I don't know how to really put it but I have a hard time understanding how other people feel like most of the time I find they're problems pointless and I feel very few connections and I feel the same away about my problems but I feel it's more important to have better understanding of other people is more important, any idea of what this really is or how to change it?

I can’t give individualized treatment or diagnostic advice. I really encourage you to seek treatment with a competent professional in your area if you are concerned.

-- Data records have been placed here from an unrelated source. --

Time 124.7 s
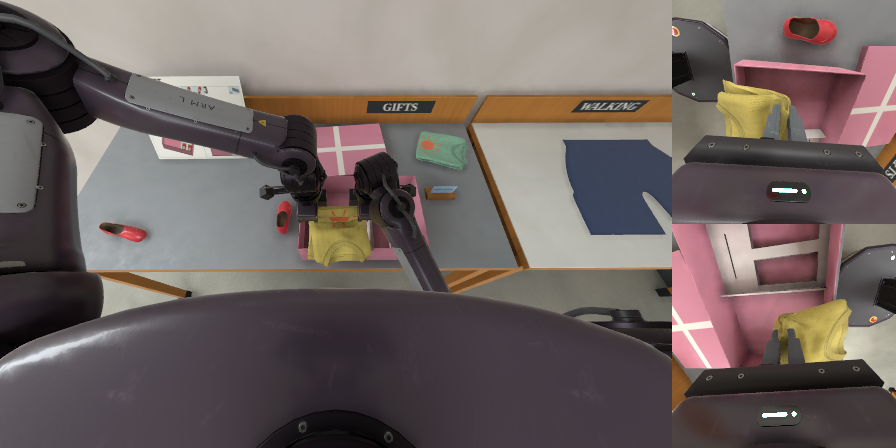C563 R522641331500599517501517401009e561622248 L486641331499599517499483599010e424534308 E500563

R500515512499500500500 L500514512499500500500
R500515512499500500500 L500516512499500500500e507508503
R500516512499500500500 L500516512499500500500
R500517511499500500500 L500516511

Based on your description, I think it could potentially be a lot of things. Since I don’t know you and I’m not your mental health provider, I can’t give you an accurate idea of what is most likely going on. I really do recommend that you see someone you trust in your area. Given your question, I would recommend getting a diagnostic assessment from a clinical psychologist- you can explain your concerns and ask for recommendations. Once they do the assessment, they will be able to tailor their recommendations based on what they understand about you in particular, so the recommendations are most likely to be beneficial for you. I hope that’s helpful!

cognitivedefusion asked:

I'm curious: do you know how common it is for the onset of pretty severe psychosis (intense hallucinations/delusions) to NOT be preceded by any detectable prodromal phase at all? In fact, not just a lack of a prodromal phase, but actually above-average social/cognitive/emotional functioning. This being a rather acute onset in, say, the early 20s.

Take a look at this study, for example. Exactly 0 of the healthy controls ever became psychotic. That study and others have found that the prodromal phase and other overlapping constructs (like schizotypy) do a really good job of identifying risk of a psychotic episode. A person who truly was high functioning in all the domains and then became psychotic is extraordinarily rare. In those cases, my guess would be that it was caused by an external stressor- probably substances or a medical condition.